Yes, the majority of your experiments are likely going to fail, but you’ll never get to the ones that work without that failure, so you can’t be afraid to fail. You can't figure things out by doing nothing. So, start something, and if it doesn’t work, tweak it or shut it down. That's how you learn and grow. It's the basic process for success: fail, then learn, and try again.
Responding Quickly To Feedback.
I have received feedback (including from my own team) that I move too fast in taking feedback and running with it to make change. But the more I learn about top performers in various industries, the more I see they are willing to move fast, even change their mind on a dime, if they come across new and valid information.
Some might criticize that, but others see the value of responding quickly in our ever-changing, never-sleep world.
The bottom line is, the decisions you make are based on information you receive at the time of making that decision. But if things change and you later receive different information, you may well make a different decision based on that new information, right? When you test a new product, system, or idea, you solicit and examine feedback, then decide what to do from there. And you must move quickly, because the rate of change is happening ever faster; pivoting directions is critical.
Consider this example: a rocket doesn't launch and automatically land on the moon.

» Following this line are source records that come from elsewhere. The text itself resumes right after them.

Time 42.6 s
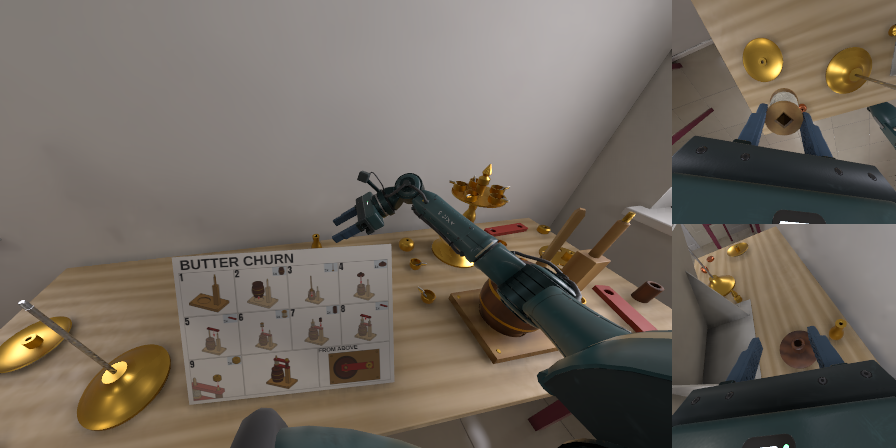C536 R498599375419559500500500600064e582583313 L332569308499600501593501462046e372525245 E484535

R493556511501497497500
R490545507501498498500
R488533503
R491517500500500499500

There are thousands of micro-tweaks made along the way to ensure it actually gets to the moon. No one gets upset about the micro-tweaks as long as they understand that everyone is just trying to get to the moon. Instead, they celebrate the tweaks because that rocket may not have reached the moon without them. They are committed to the outcome, not the process.

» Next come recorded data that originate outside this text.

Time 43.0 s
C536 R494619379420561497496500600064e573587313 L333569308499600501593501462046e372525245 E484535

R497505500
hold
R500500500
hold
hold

My wife and I take the same approach in business. Our chances of success are much higher because we are very open to a feedback loop, and don't take things personally. We are committed to the outcome; the process is malleable. For us, that outcome is what the customer wants, so we figure out what exactly that is, and furiously move toward providing it. Then we consider our feedback, and think about what they could possibly want next. At the end of the day, the customer is our North Star. And being proactive to continue giving them the best service is what puts us on the front-lines of the business wars, instead of trailing behind to catch up.
Success Stories.
History is filled with examples of people who experimented, failed, got lots of feedback, sometimes were called crazy, and then succeeded in astounding ways:
Abraham Lincoln lost his job, failed in business, had a mental breakdown, lost local nominations, ran for Senate and lost, ran for Vice President and lost, again ran for Senate and lost—until he was elected president in 1860 and became one of the most impactful presidents in history. He just kept going.

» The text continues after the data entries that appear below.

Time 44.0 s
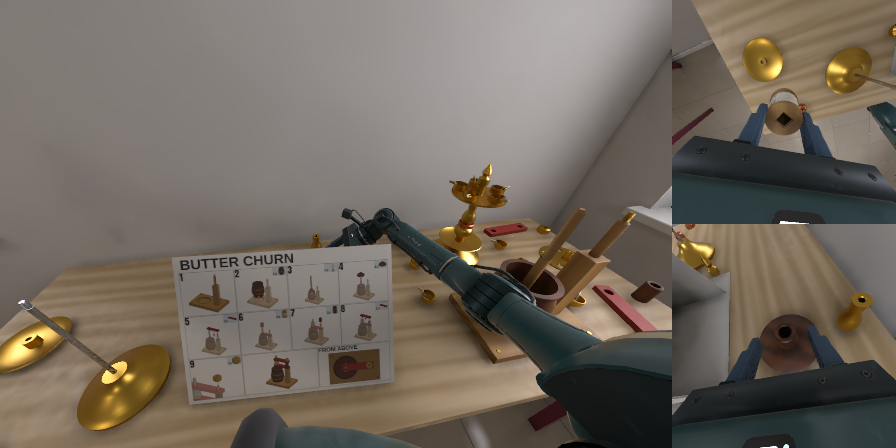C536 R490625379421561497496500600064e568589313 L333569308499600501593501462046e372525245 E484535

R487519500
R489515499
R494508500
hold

Albert Einstein divorced, lost his children, became physically ill due to stress, never did well in school, had his research interrupted by two World Wars, was unwillingly linked with the atomic bomb, and spent decades defending his work to his colleagues. But when asked about failure, Einstein said, "I didn't fail 1,000 times. The light bulb was an invention with 1,000 steps... great success is built on failure, frustration, and even catastrophe."
What a refreshing attitude.
Failure, Feedback, Success.
My point is this: We all fail. The key is to view each failure as a "step" toward your success. Failure provokes feedback, and feedback offers an opportunity for learning, making changes, and trying again. When you stop experimenting out of fear, judgement, or other outside pressures, you fail by default. Pursue your mission relentlessly; it's time to re-cast the vision and get after it.